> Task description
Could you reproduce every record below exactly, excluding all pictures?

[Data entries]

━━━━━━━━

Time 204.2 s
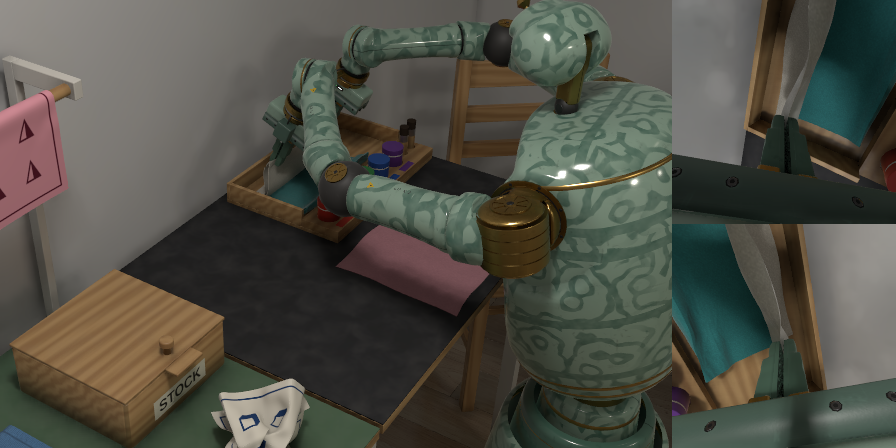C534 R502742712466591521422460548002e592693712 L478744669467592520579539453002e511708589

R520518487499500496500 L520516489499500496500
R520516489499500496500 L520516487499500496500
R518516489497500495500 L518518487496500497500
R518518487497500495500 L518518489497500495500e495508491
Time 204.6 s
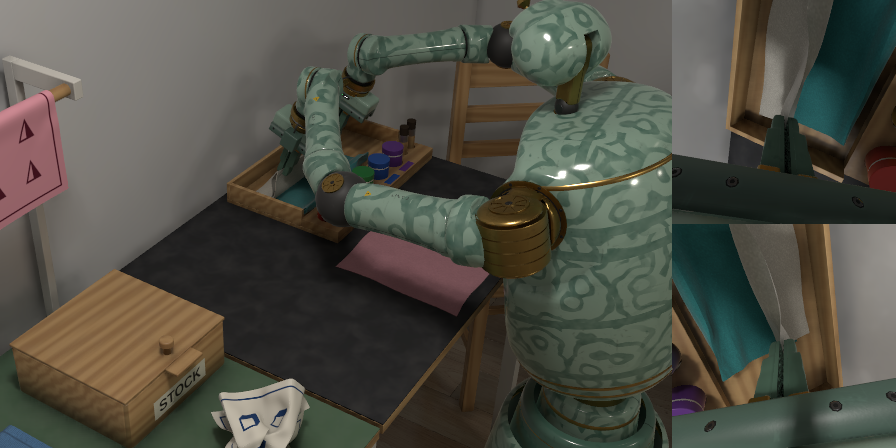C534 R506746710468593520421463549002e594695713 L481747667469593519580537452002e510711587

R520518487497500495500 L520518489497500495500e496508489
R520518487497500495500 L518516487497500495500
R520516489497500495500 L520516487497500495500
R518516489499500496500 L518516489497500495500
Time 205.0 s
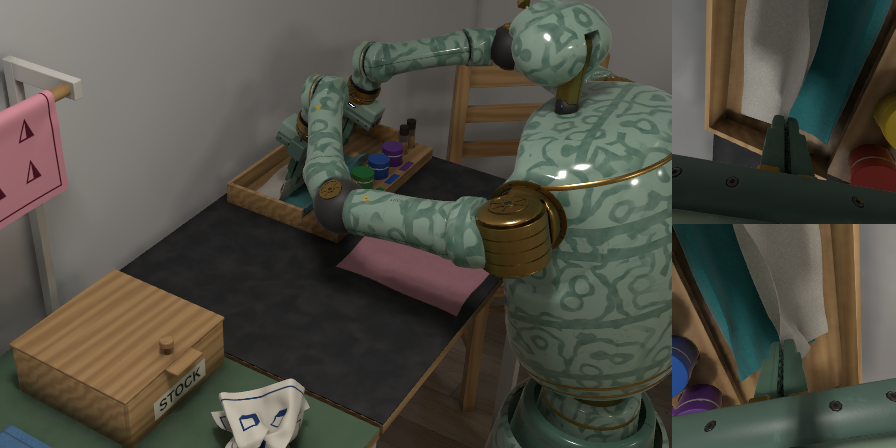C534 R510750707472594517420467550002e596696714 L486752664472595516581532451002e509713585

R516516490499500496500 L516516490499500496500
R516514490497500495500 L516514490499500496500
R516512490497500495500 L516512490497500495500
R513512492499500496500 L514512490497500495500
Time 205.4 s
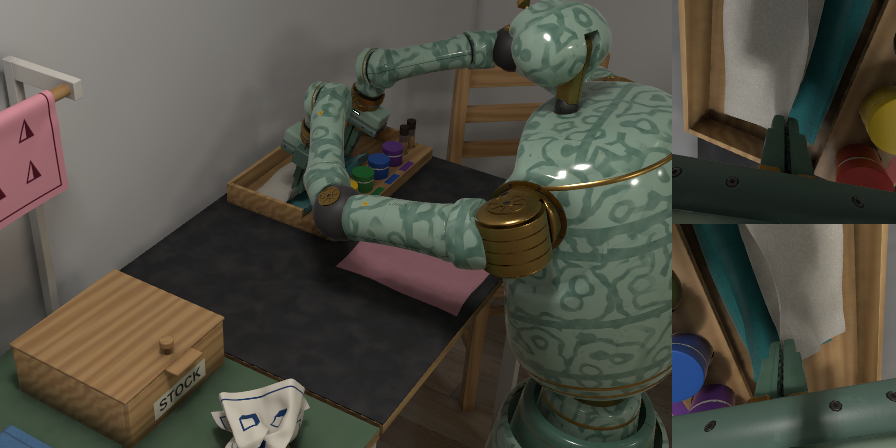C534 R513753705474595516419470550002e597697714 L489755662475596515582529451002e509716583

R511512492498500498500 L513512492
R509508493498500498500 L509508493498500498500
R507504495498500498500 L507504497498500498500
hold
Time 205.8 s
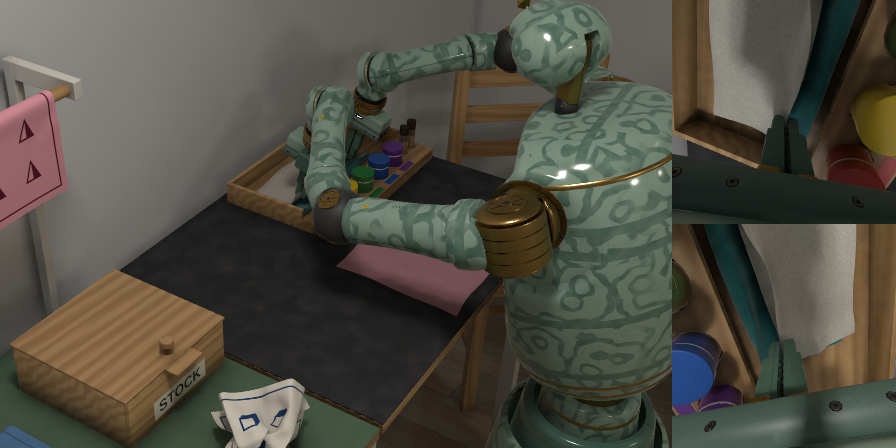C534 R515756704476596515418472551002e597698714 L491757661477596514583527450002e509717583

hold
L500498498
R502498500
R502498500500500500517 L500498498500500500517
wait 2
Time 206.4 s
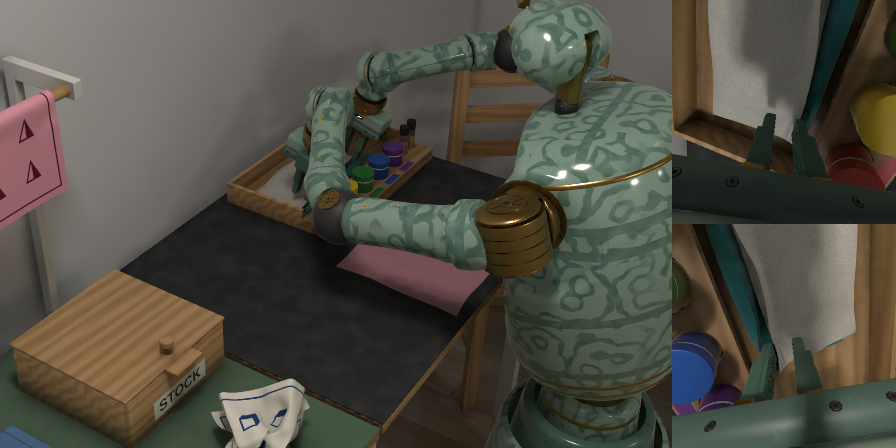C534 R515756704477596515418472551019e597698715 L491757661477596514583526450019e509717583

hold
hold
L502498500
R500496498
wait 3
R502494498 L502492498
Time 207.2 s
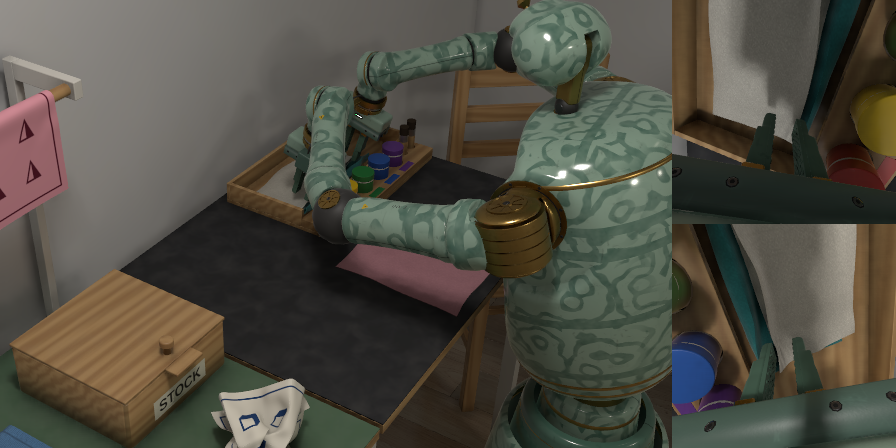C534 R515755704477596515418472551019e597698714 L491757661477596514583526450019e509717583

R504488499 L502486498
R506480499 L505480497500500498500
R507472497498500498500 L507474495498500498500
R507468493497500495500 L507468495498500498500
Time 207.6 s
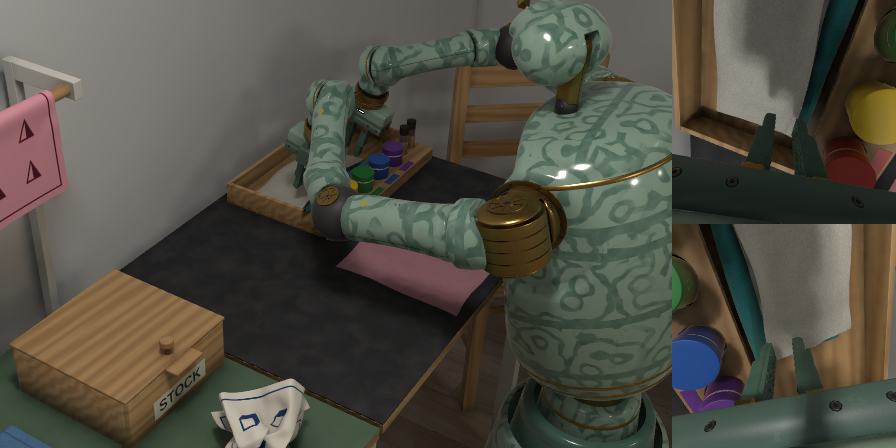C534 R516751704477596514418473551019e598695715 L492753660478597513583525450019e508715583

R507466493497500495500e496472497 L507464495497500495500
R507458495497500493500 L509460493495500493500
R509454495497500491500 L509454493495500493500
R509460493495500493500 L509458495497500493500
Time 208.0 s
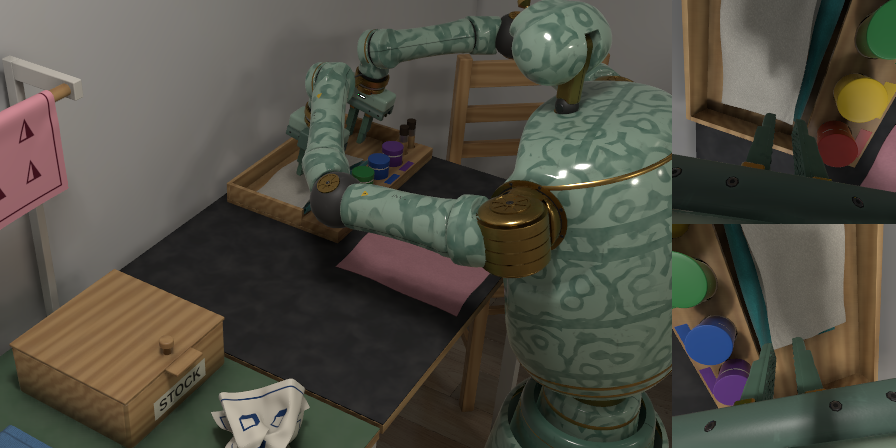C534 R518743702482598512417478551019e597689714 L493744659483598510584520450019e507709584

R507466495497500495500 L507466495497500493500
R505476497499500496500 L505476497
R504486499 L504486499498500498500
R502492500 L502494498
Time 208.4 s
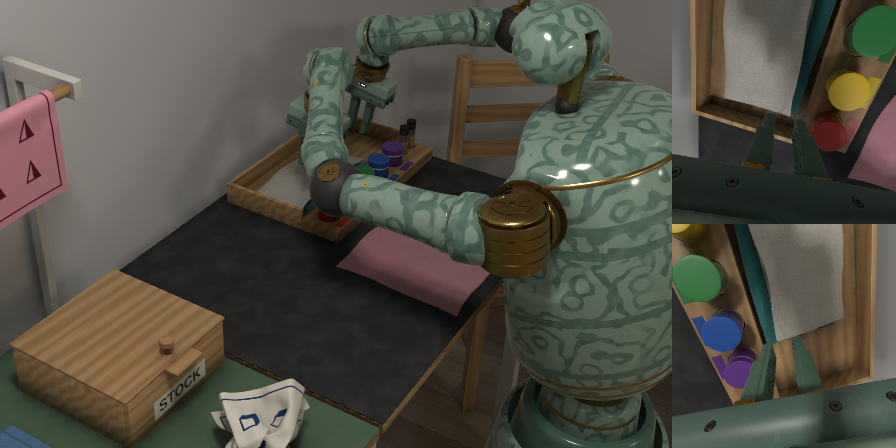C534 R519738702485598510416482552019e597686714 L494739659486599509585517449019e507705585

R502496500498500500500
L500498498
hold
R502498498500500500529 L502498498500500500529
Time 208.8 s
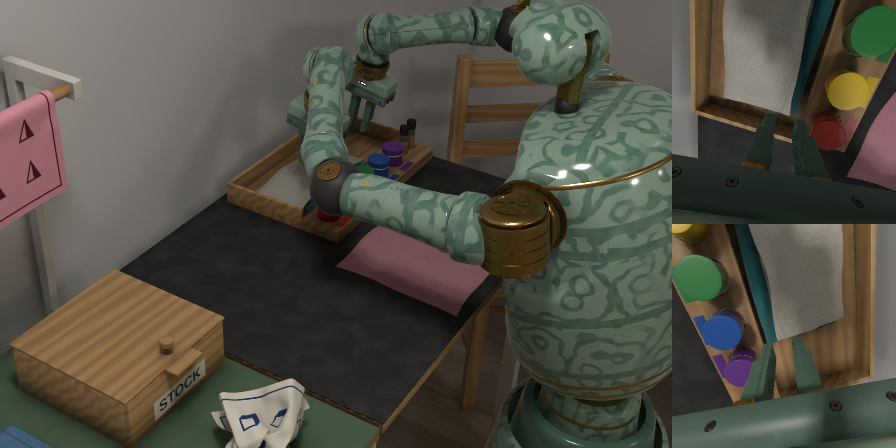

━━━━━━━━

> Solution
Time 204.2 s
C534 R502742712466591521422460548002e592693712 L478744669467592520579539453002e511708589

R520518487499500496500 L520516489499500496500
R520516489499500496500 L520516487499500496500
R518516489497500495500 L518518487496500497500
R518518487497500495500 L518518489497500495500e495508491
Time 204.6 s
C534 R506746710468593520421463549002e594695713 L481747667469593519580537452002e510711587

R520518487497500495500 L520518489497500495500e496508489
R520518487497500495500 L518516487497500495500
R520516489497500495500 L520516487497500495500
R518516489499500496500 L518516489497500495500
Time 205.0 s
C534 R510750707472594517420467550002e596696714 L486752664472595516581532451002e509713585

R516516490499500496500 L516516490499500496500
R516514490497500495500 L516514490499500496500
R516512490497500495500 L516512490497500495500
R513512492499500496500 L514512490497500495500
Time 205.4 s
C534 R513753705474595516419470550002e597697714 L489755662475596515582529451002e509716583

R511512492498500498500 L513512492
R509508493498500498500 L509508493498500498500
R507504495498500498500 L507504497498500498500
hold
Time 205.8 s
C534 R515756704476596515418472551002e597698714 L491757661477596514583527450002e509717583

hold
L500498498
R502498500
R502498500500500500517 L500498498500500500517
wait 2
Time 206.4 s
C534 R515756704477596515418472551019e597698715 L491757661477596514583526450019e509717583

hold
hold
L502498500
R500496498
wait 3
R502494498 L502492498
Time 207.2 s
C534 R515755704477596515418472551019e597698714 L491757661477596514583526450019e509717583

R504488499 L502486498
R506480499 L505480497500500498500
R507472497498500498500 L507474495498500498500
R507468493497500495500 L507468495498500498500
Time 207.6 s
C534 R516751704477596514418473551019e598695715 L492753660478597513583525450019e508715583

R507466493497500495500e496472497 L507464495497500495500
R507458495497500493500 L509460493495500493500
R509454495497500491500 L509454493495500493500
R509460493495500493500 L509458495497500493500
Time 208.0 s
C534 R518743702482598512417478551019e597689714 L493744659483598510584520450019e507709584

R507466495497500495500 L507466495497500493500
R505476497499500496500 L505476497
R504486499 L504486499498500498500
R502492500 L502494498
Time 208.4 s
C534 R519738702485598510416482552019e597686714 L494739659486599509585517449019e507705585

R502496500498500500500
L500498498
hold
R502498498500500500529 L502498498500500500529
Time 208.8 s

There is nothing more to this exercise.